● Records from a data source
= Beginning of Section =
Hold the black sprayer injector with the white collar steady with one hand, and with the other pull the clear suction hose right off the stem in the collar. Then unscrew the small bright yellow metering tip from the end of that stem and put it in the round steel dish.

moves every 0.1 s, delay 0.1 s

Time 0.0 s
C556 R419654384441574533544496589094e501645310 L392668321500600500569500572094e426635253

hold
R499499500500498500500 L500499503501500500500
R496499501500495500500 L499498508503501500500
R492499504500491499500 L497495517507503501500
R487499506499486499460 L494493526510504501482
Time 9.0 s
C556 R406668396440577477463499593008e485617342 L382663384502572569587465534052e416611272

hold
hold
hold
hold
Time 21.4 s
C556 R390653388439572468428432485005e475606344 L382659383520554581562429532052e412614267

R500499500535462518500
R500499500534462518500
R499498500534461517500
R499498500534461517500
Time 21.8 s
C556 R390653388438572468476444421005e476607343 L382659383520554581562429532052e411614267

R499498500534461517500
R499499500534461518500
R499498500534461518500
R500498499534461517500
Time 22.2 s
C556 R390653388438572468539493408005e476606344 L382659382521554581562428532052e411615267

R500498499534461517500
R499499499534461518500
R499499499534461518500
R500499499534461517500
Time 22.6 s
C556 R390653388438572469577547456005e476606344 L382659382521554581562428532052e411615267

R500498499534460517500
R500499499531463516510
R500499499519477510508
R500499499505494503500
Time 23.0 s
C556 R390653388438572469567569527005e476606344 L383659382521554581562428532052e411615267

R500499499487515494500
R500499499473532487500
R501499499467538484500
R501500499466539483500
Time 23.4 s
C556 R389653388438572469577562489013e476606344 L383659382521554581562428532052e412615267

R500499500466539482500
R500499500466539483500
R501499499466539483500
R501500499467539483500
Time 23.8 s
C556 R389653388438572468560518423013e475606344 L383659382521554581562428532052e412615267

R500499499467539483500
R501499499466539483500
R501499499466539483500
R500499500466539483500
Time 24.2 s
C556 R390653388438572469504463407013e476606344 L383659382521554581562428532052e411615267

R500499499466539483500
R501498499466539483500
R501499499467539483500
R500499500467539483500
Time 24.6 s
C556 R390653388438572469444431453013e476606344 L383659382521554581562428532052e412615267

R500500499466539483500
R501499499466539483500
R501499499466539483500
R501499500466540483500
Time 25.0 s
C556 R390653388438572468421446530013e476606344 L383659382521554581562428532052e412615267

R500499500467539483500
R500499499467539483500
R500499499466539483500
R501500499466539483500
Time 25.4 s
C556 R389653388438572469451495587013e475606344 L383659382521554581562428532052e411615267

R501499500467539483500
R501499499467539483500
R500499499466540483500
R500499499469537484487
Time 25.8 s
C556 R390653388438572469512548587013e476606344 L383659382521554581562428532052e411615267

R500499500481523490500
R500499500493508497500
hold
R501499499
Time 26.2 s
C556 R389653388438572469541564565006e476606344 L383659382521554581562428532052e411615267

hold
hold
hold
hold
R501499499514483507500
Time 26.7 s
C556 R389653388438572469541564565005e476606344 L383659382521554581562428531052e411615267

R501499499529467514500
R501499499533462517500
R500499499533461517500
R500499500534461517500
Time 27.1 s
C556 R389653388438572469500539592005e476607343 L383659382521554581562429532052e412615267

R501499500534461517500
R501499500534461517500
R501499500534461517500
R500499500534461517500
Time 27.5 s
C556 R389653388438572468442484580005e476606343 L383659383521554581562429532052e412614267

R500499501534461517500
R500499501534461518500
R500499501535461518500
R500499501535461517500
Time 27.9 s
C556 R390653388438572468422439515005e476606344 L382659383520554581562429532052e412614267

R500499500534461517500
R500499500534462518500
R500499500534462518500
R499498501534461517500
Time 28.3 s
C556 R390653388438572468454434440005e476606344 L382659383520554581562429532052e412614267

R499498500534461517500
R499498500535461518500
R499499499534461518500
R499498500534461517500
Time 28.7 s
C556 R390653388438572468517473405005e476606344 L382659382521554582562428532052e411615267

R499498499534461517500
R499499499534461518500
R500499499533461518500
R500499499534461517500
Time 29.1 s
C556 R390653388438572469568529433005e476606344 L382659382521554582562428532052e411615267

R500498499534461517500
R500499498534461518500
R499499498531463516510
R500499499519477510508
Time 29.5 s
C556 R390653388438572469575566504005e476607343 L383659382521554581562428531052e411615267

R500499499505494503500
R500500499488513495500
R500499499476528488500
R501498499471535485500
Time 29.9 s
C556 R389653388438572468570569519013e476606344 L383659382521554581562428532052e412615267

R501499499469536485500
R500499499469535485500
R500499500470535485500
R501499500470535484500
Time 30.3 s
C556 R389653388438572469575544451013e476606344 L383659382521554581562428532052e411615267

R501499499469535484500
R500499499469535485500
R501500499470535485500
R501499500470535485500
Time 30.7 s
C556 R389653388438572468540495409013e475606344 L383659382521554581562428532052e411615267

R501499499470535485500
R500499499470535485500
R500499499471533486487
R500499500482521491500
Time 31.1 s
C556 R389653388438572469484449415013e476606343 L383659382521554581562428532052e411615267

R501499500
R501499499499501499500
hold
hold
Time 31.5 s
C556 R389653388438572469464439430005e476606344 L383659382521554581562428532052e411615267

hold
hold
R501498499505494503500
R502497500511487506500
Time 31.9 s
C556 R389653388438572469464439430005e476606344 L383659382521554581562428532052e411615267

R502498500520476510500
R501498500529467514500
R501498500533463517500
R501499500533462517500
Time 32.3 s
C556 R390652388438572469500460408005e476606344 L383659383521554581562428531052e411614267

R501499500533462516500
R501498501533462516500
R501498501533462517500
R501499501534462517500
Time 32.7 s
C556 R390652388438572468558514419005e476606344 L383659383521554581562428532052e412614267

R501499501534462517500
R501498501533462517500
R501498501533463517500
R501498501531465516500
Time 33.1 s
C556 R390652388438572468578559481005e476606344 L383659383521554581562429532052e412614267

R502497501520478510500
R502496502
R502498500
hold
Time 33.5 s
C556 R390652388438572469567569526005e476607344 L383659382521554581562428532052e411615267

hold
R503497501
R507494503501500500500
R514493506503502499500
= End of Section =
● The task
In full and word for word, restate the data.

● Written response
Hold the black sprayer injector with the white collar steady with one hand, and with the other pull the clear suction hose right off the stem in the collar. Then unscrew the small bright yellow metering tip from the end of that stem and put it in the round steel dish.

moves every 0.1 s, delay 0.1 s

Time 0.0 s
C556 R419654384441574533544496589094e501645310 L392668321500600500569500572094e426635253

hold
R499499500500498500500 L500499503501500500500
R496499501500495500500 L499498508503501500500
R492499504500491499500 L497495517507503501500
R487499506499486499460 L494493526510504501482
Time 9.0 s
C556 R406668396440577477463499593008e485617342 L382663384502572569587465534052e416611272

hold
hold
hold
hold
Time 21.4 s
C556 R390653388439572468428432485005e475606344 L382659383520554581562429532052e412614267

R500499500535462518500
R500499500534462518500
R499498500534461517500
R499498500534461517500
Time 21.8 s
C556 R390653388438572468476444421005e476607343 L382659383520554581562429532052e411614267

R499498500534461517500
R499499500534461518500
R499498500534461518500
R500498499534461517500
Time 22.2 s
C556 R390653388438572468539493408005e476606344 L382659382521554581562428532052e411615267

R500498499534461517500
R499499499534461518500
R499499499534461518500
R500499499534461517500
Time 22.6 s
C556 R390653388438572469577547456005e476606344 L382659382521554581562428532052e411615267

R500498499534460517500
R500499499531463516510
R500499499519477510508
R500499499505494503500
Time 23.0 s
C556 R390653388438572469567569527005e476606344 L383659382521554581562428532052e411615267

R500499499487515494500
R500499499473532487500
R501499499467538484500
R501500499466539483500
Time 23.4 s
C556 R389653388438572469577562489013e476606344 L383659382521554581562428532052e412615267

R500499500466539482500
R500499500466539483500
R501499499466539483500
R501500499467539483500
Time 23.8 s
C556 R389653388438572468560518423013e475606344 L383659382521554581562428532052e412615267

R500499499467539483500
R501499499466539483500
R501499499466539483500
R500499500466539483500
Time 24.2 s
C556 R390653388438572469504463407013e476606344 L383659382521554581562428532052e411615267

R500499499466539483500
R501498499466539483500
R501499499467539483500
R500499500467539483500
Time 24.6 s
C556 R390653388438572469444431453013e476606344 L383659382521554581562428532052e412615267

R500500499466539483500
R501499499466539483500
R501499499466539483500
R501499500466540483500
Time 25.0 s
C556 R390653388438572468421446530013e476606344 L383659382521554581562428532052e412615267

R500499500467539483500
R500499499467539483500
R500499499466539483500
R501500499466539483500
Time 25.4 s
C556 R389653388438572469451495587013e475606344 L383659382521554581562428532052e411615267

R501499500467539483500
R501499499467539483500
R500499499466540483500
R500499499469537484487
Time 25.8 s
C556 R390653388438572469512548587013e476606344 L383659382521554581562428532052e411615267

R500499500481523490500
R500499500493508497500
hold
R501499499
Time 26.2 s
C556 R389653388438572469541564565006e476606344 L383659382521554581562428532052e411615267

hold
hold
hold
hold
R501499499514483507500
Time 26.7 s
C556 R389653388438572469541564565005e476606344 L383659382521554581562428531052e411615267

R501499499529467514500
R501499499533462517500
R500499499533461517500
R500499500534461517500
Time 27.1 s
C556 R389653388438572469500539592005e476607343 L383659382521554581562429532052e412615267

R501499500534461517500
R501499500534461517500
R501499500534461517500
R500499500534461517500
Time 27.5 s
C556 R389653388438572468442484580005e476606343 L383659383521554581562429532052e412614267

R500499501534461517500
R500499501534461518500
R500499501535461518500
R500499501535461517500
Time 27.9 s
C556 R390653388438572468422439515005e476606344 L382659383520554581562429532052e412614267

R500499500534461517500
R500499500534462518500
R500499500534462518500
R499498501534461517500
Time 28.3 s
C556 R390653388438572468454434440005e476606344 L382659383520554581562429532052e412614267

R499498500534461517500
R499498500535461518500
R499499499534461518500
R499498500534461517500
Time 28.7 s
C556 R390653388438572468517473405005e476606344 L382659382521554582562428532052e411615267

R499498499534461517500
R499499499534461518500
R500499499533461518500
R500499499534461517500
Time 29.1 s
C556 R390653388438572469568529433005e476606344 L382659382521554582562428532052e411615267

R500498499534461517500
R500499498534461518500
R499499498531463516510
R500499499519477510508
Time 29.5 s
C556 R390653388438572469575566504005e476607343 L383659382521554581562428531052e411615267

R500499499505494503500
R500500499488513495500
R500499499476528488500
R501498499471535485500
Time 29.9 s
C556 R389653388438572468570569519013e476606344 L383659382521554581562428532052e412615267

R501499499469536485500
R500499499469535485500
R500499500470535485500
R501499500470535484500
Time 30.3 s
C556 R389653388438572469575544451013e476606344 L383659382521554581562428532052e411615267

R501499499469535484500
R500499499469535485500
R501500499470535485500
R501499500470535485500
Time 30.7 s
C556 R389653388438572468540495409013e475606344 L383659382521554581562428532052e411615267

R501499499470535485500
R500499499470535485500
R500499499471533486487
R500499500482521491500
Time 31.1 s
C556 R389653388438572469484449415013e476606343 L383659382521554581562428532052e411615267

R501499500
R501499499499501499500
hold
hold
Time 31.5 s
C556 R389653388438572469464439430005e476606344 L383659382521554581562428532052e411615267

hold
hold
R501498499505494503500
R502497500511487506500
Time 31.9 s
C556 R389653388438572469464439430005e476606344 L383659382521554581562428532052e411615267

R502498500520476510500
R501498500529467514500
R501498500533463517500
R501499500533462517500
Time 32.3 s
C556 R390652388438572469500460408005e476606344 L383659383521554581562428531052e411614267

R501499500533462516500
R501498501533462516500
R501498501533462517500
R501499501534462517500
Time 32.7 s
C556 R390652388438572468558514419005e476606344 L383659383521554581562428532052e412614267

R501499501534462517500
R501498501533462517500
R501498501533463517500
R501498501531465516500
Time 33.1 s
C556 R390652388438572468578559481005e476606344 L383659383521554581562429532052e412614267

R502497501520478510500
R502496502
R502498500
hold
Time 33.5 s
C556 R390652388438572469567569526005e476607344 L383659382521554581562428532052e411615267

hold
R503497501
R507494503501500500500
R514493506503502499500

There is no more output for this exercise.